Brin paused between platters, chewing thoughtfully before responding, “Ask Hope. Brin eating.”
The rookie mage let his gaze fall on the cocoon strung up between two posts, the arachni’s gaze wasn’t explicitly on him, but she had enough eyes that there was no way she didn’t notice his attention.
He tried to make it look casual as he walked slowly over to the cocoon, feeling the weight of everyone watching him cross the room. “Sorry to bother you miss, but I was hoping you could tell me what lessons are like here?”
“Brin too busy eating?” The arachni checked, her magically projected voice almost psychotically cheerful, “And please call me Hope.”
“May I know what that’s short for?”
“Hope For A New Dawn.” The spider looking down in embarrassment as she fastidiously cleaned her pedipalps. Which at least confirmed in Alec’s mind that that little sign of anxiety wasn’t unique to Weaver of New Tales, the other arachni he’d met.
“Not a fan of the name?” Alec noted quietly.
“It is a great honour.” Hope said hurriedly, before adding, rather more quietly, “And sometimes a heavy burden.”
“Big shoes to fill or something?” He guessed.
“Something like that. There aren’t many arachni who even have enough mana to cast a spell, because of how much mana it takes just to keep us alive,so there’s a lot of expectations riding on me.” She explained almost mechanically.
“Sooooo… lessons?”
“Ah yes. The honest answer is I can’t tell you, all the advanced students have a personalised lesson plan though we do share a lot of classes given some skills are universally necessary. I’d imagine your first week is just going to be assessing what you and the dryad can do.” Hope explained, the arachni’s wide front eyes resting squarely upon him.

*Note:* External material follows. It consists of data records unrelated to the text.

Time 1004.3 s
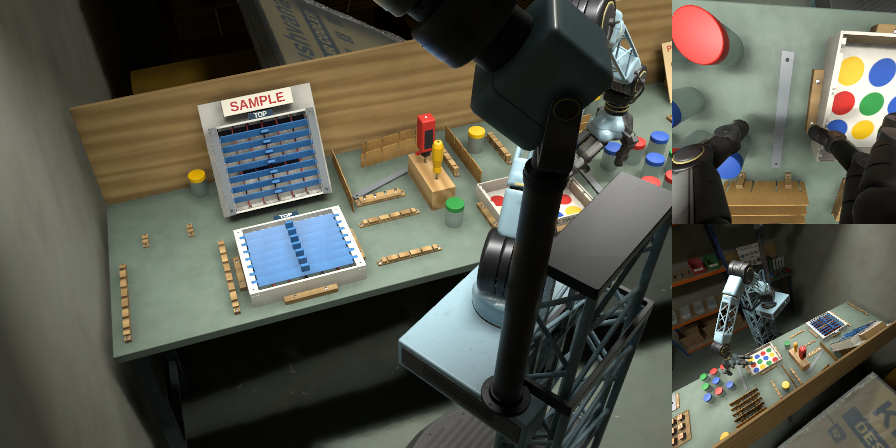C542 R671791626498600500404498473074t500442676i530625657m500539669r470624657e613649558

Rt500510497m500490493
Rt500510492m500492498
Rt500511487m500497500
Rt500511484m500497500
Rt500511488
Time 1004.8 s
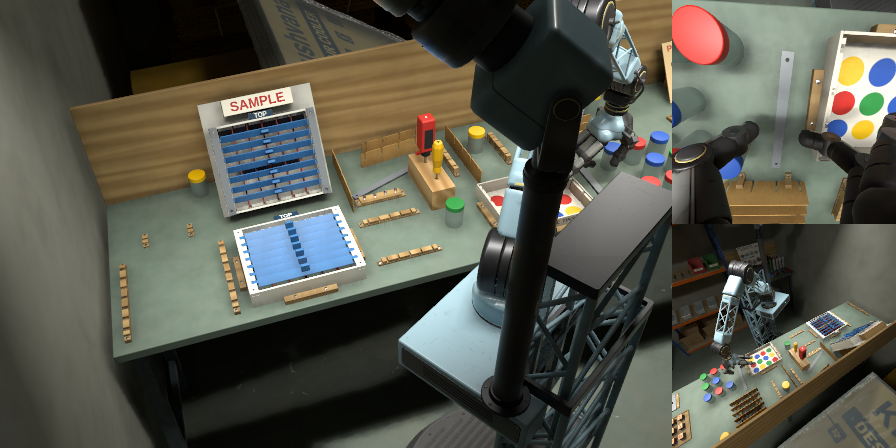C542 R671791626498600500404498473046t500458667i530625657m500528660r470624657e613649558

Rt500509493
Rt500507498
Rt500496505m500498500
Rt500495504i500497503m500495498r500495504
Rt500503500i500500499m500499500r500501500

That was one big difference between her and Weaver, he noticed, the other arachni’s eyes had been a lot more even in size. Sure the front two had been a little big, but Hope’s were like staring into two inky pools easily deep enough to drown in.
“Thanks. And sorry if we were a little hostile when we came in. It’s… been a long journey here.”

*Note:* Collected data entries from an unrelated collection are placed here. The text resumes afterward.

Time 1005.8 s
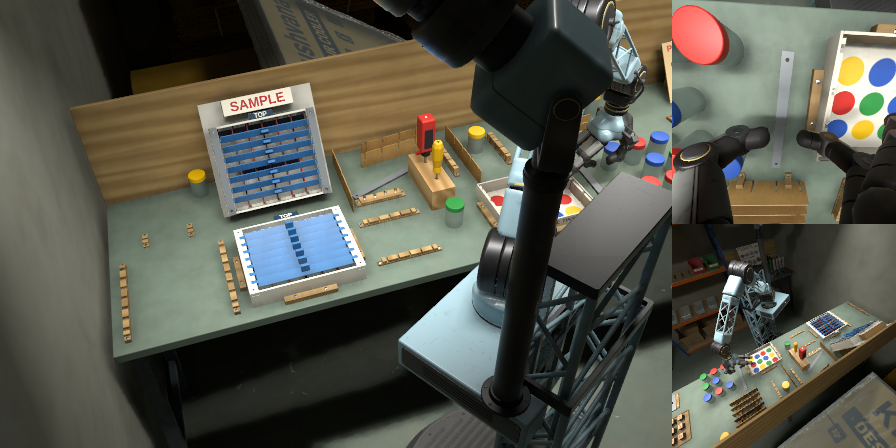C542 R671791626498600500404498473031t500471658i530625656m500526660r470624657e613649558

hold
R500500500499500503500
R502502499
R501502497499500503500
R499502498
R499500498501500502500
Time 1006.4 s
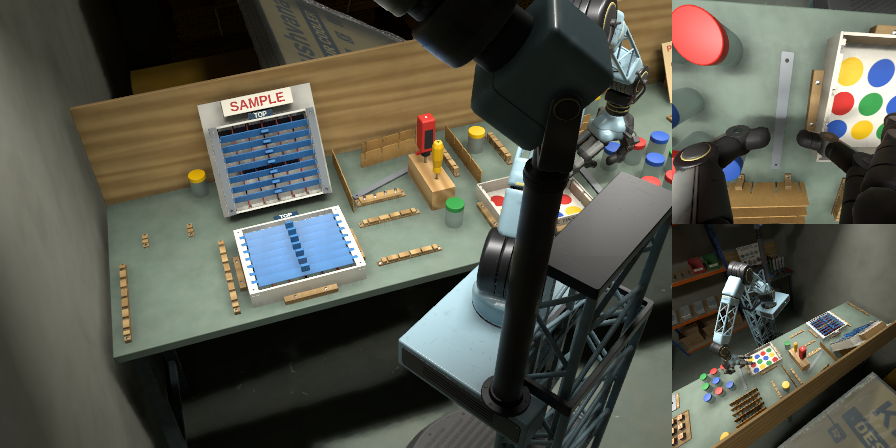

“It’s fine. Besides hostility seemed to be waiting for you in any case.” Hope replied cheerfully, and Alec was certain it wasn’t an accident the way her gaze shifted so that the reflection in her wide black eyes showed Alicia glaring daggers at his back. “If you want to check your lesson plan it’s on the wall by the door.”
“Thanks.” He told her, drifting slowly towards the door to give it a read. ‘Hol, you might want to share my eyes for a few seconds.’

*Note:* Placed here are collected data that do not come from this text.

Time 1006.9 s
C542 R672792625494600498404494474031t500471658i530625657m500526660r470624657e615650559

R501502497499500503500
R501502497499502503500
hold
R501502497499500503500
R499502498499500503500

He resisted the urge to blink (that was not his) as he focused on the lesson plan with his name on it. For today just ‘Basic Mana Sensing And Manipulation’ and ‘Basic Combat Proficiency’ were on the table, ditto for Holly’s plan, which he noted differed from his on a couple key points later in the week.
After a few moments the sensation of extra weight behind his eyes faded, Holly had taken what she’d needed and gone back to her conversation.
Fortunately, or more likely purposefully, the lessons were to take place right here in the common room. Keeping things easy and fairly gentle rather than forcing them to navigate the maze that the Necropolis seemed to have been designed to be.
A quick glance at Anesh’ timetable told him he’d be attending the same lessons. Which had to suck for the more advanced mage, Alec making a mental note to both apologise and thank him when he got the chance.
Though looking at the way Alicia was still glaring at him and Holly in turn, it might be a short while before he got the chance.